J’ai su qu’elle avait commencé de brillantes études dans son lycée parisien. Nous avons correspondu à diverses reprises, quelques lettres, des cartes postales d’autres vacances à l’autre bout du monde et celles des vœux ou des anniversaires. Et puis, progressivement le silence s’est fait. Une dernière fois, j’ai reçu une lettre des Etats-Unis où son père s’était établi. Et puis plus rien, la vie s’y entend bien pour ainsi laisser insidieusement s’établir les ruptures comme si de rien n’était même si, pour l’oubli complet, c’est parfois une toute autre histoire.
-Au rez-de-chaussée de l’établissement où je suis, une jeune personne vend des journaux et des livres et il m’est arrivé de descendre en ces lieux pour feuilleter et acheter quelques revues ou un document quelconque
Ce matin là, mon regard s’est posé sur un livre, une couverture blanche, très sobre et un titre qui a attiré mon attention « Chemins de vie », je l’ai pris dans la main pour en regarder quelques pages comme j’aime parfois à le faire
C’es alors que la vendeuse qui me connaît bien maintenant m’a interpellé
-Il vous intéresse ce livre ? Savez vous que l’auteur a fait partie de notre maison pendant quelques années? Elle a même été chef du service où vous êtes actuellement, elle a écrit ce livre juste après avoir cessé ses activités, elle vit maintenant en province je crois
C’est alors que j’ai retourné le livre.

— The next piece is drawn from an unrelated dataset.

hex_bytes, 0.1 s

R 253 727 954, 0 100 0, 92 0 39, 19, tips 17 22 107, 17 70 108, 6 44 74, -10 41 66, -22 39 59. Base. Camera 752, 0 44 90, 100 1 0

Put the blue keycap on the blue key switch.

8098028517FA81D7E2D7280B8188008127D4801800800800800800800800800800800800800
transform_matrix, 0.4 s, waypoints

Et je l’ai vue sur la quatrième page de couverture, c’était bien elle, entourée de ses parents qui, chacun, lui avait mis une main protectrice sur ses épaules
C’était elle, ma brune et mince adolescente de ces lointains temps là, ma sauvageonne aux yeux verts et aux jambes bronzées.

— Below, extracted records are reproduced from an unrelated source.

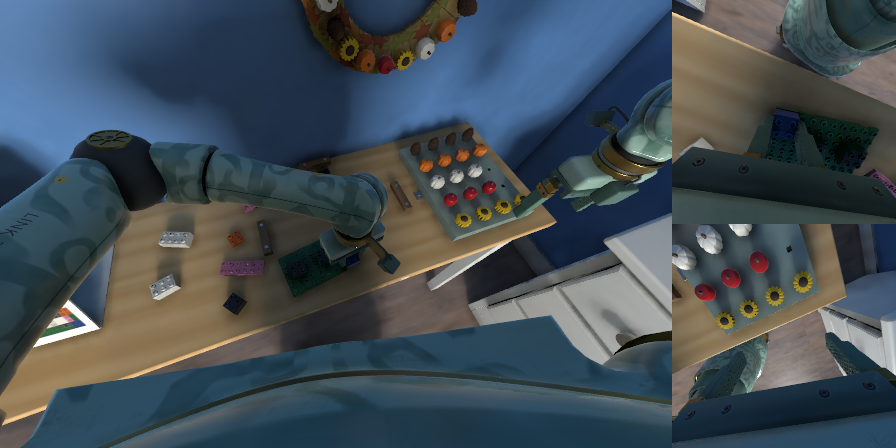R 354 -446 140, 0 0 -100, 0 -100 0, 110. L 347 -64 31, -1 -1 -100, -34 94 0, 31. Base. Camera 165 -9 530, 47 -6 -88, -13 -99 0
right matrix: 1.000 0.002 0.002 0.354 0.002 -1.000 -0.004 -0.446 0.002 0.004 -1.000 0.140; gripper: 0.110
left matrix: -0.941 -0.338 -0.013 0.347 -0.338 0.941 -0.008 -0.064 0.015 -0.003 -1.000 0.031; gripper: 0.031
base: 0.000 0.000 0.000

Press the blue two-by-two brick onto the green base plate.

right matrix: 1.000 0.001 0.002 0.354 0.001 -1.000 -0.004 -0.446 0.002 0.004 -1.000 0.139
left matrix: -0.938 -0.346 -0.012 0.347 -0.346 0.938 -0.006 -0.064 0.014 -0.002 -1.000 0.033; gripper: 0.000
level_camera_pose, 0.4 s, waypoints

C’était elle, assise sur ce muret que je connais bien et qui existe encore devant cette maison où elle avait passé ses vacances.
C’était elle qui me revenait ainsi à l’improviste et en pleine figure dans cet après- midi insipide et gris dans cette clinique spécialisée dans les traitements anticancéreux et alors que j’avais encore pu rassembler quelques forces pour me frotter au monde des vivants
J’ai acheté ce livre et je suis remonté à l’étage aussi vite que je l’ai pu, je l’ai mis dans le tiroir de ma table de nuit.

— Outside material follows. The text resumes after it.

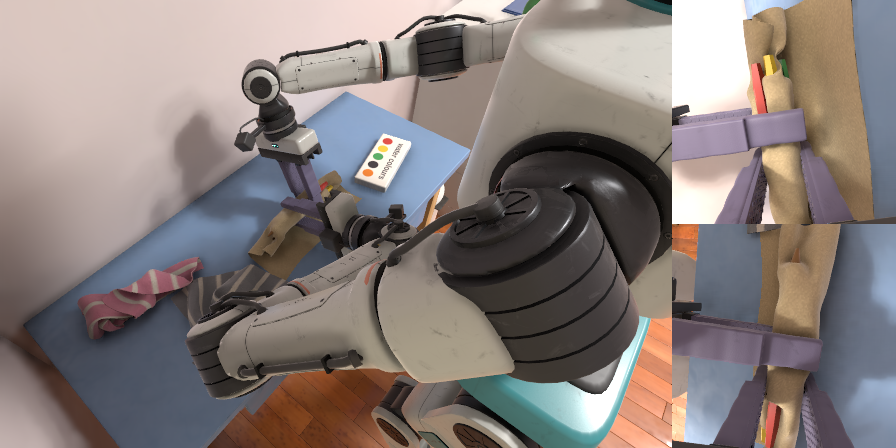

Je ne l’ai pas lu, je ne le lirai pas mais quand j’emprunte ce long couloir barré au loin d’une lourde porte qui barre mes horizons, ce couloir obscur dans lequel je pénètre de plus en plus profondément, ces incursions m’effrayent moins et je m’y engage avec une certaine sérénité
C’est que j’y chemine en sa compagnie car elle marche avec moi, je le sais, je le sens et il m’arrive d’entendre sa voix qui s’élève et rebondit en se mêlant à ce murmure d’eau qui éclabousse les roches semées dans le lit de la petite rivière.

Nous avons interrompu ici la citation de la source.